I’m a horror fan but I’m jaded. I’ve read too much stuff and seen too many slasher flicks. But this book still gives me chills. I seriously have goosebumps right now thinking about cemetery worker Mike Ryerson breaking open the coffin of poor little recently deceased Danny Glick and being transfixed by “that glittering, frozen stare.”
Brr.

Looks like a nice, normal town...
#3
Red Dragon by Thomas Harris (1981)
There hasn’t been a completely satisfactory movie adaptation of this, although the 1986 Michal Mann vehicle Manhunter was decent. I hated the 2002 version. It was too overblown and they messed up Harris’s perfect dialogue. Only Ralph Fiennes’ performance as the monstrous and also pitiable serial killer Francis Dolarhyde kept me in my seat. “Read the book,” I told everybody, “it’s frigging genius.”
Harris, a former newspaper reporter, has a succinct, detached style that still gives you everything you need to picture unspeakable things. In this passage, retired FBI profiler Will Graham steps into the bedroom of the latest victims:
Graham switched on the lights and bloodstains shouted at him from the walls, from the mattress and the floor. The very air had screams smeared on it. He flinched from the noise in this silent room full of dark stains drying.
No description of the room at all, but you can see it as vividly as though you were there.
#2
Tom Sawyer by Samuel Clemens aka Mark Twain (1876)
Adventure, romance, treasure, solving a terrible murder…what more could any red-blooded boy want? Tom and his best buddy Huck Finn find it all in their sleepy little river town, based loosely on Clemens’ boyhood in Hannibal, Missouri. Whitewashing the fence, dosing the cat with Pain-Killer and sneaking into his own funeral—fun times!
This book has been adapted to film several times, including a perplexing musical treatment in the 1970s starring Johnny Whitaker. Huck Finn went on to his own novel. Its controversial language makes it the better known of the two, but this one is still my favorite. Tom may be mischievous, but he’s a charmer. Becky Thatcher thinks so too.
#1
Rebecca by Daphne du Maurier (1938)
Not just a film, but a 1940 Hitchcock film, starring Joan Fontaine, Laurence Olivier and Judith Anderson, came from this thrilling book about an unnamed protagonist haunted by the beautiful specter of her new husband’s dead first wife. This highly Gothic novel has been compared to Charlotte Bronte’s Jane Eyre. du Maurier illustrates the new Mrs. De Winter’s awkward growth with painful sincerity. She’s a fish out of water and she knows it.

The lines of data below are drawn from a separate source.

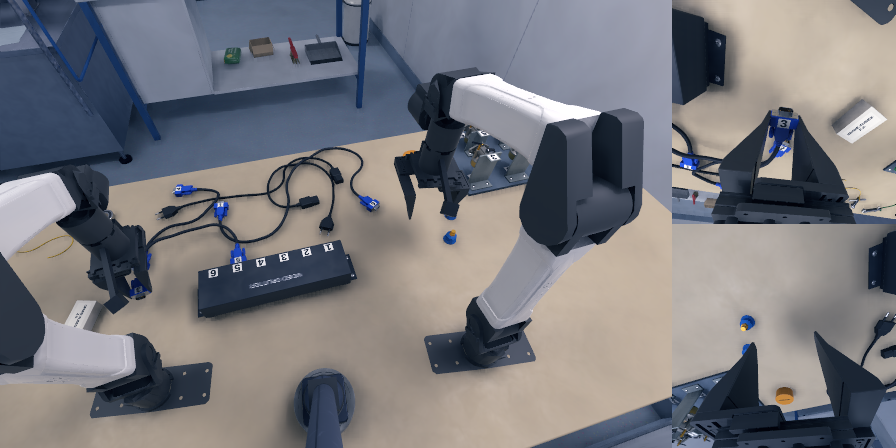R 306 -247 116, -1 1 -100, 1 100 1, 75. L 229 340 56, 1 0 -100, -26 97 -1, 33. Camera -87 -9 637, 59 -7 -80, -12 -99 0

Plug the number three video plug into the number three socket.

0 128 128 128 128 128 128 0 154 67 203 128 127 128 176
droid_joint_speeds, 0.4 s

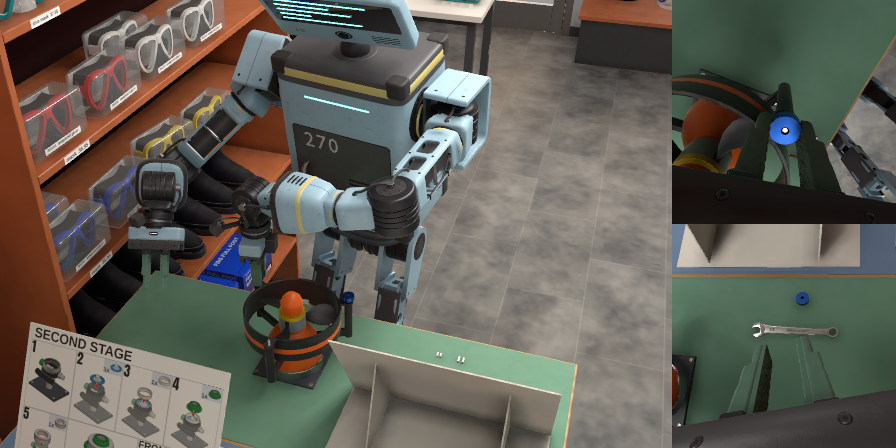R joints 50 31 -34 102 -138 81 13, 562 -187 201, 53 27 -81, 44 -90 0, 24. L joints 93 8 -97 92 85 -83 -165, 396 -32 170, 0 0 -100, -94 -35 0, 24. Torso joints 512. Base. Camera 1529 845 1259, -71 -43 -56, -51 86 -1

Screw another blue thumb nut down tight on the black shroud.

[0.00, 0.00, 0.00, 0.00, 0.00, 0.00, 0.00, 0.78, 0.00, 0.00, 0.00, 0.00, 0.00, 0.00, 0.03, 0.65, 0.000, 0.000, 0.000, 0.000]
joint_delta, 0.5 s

The literary device of an anonymous main character is difficult to pull off. The author gets around that by only allowing us to hear her referred to directly as Mrs. De Winter, once she arrives at her husband’s fabulous estate. Her gauche and condescending employer, Mrs. Van Hopper, doesn’t call her anything. Eventually she learns the truth about Rebecca, and begins to emerge as a confident woman.

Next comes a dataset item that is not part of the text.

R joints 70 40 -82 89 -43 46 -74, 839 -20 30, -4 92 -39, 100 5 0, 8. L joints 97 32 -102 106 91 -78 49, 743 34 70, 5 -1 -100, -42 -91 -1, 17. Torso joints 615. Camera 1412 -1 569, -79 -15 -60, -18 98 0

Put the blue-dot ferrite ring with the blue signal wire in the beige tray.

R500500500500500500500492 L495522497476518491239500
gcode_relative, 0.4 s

That’s my list for now. I have a lot more books I would love to share with you, but this post is already too long as it is. Find one or all of these at the library. You won’t be sorry, but you may be up all night reading. Don’t say I didn’t warn you!
Feel free to list some of your faves in the comments.

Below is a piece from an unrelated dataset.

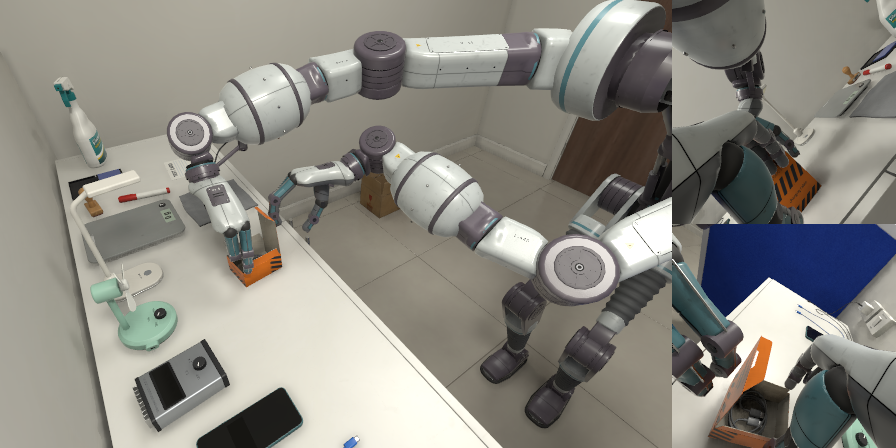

These are all great books, or so I hear–sadly, I haven’t read any of these. This would make a good blogfest topic.
Lee
Tossing It Out and the Blogging From A to Z April Challenge 2011
LOL Arlee you’re quick on the draw. I wasn’t even done editing it yet! I highly recommend everything on this list. In fact, I will probably do another one. I left off a bunch of stuff and I can’t only take ten books to the island.
Feel free to swipe the topic; I don’t have time to organize anything right now. :)
I caught your post as I was gettting ready to turn in and couldn’t resist the topic. With A to Z building up I don’t have time either. I’m sure someone will do this one eventually.
Lee
Tossing It Out and the Blogging From A to Z April Challenge 2011
Great list. good mix of books there.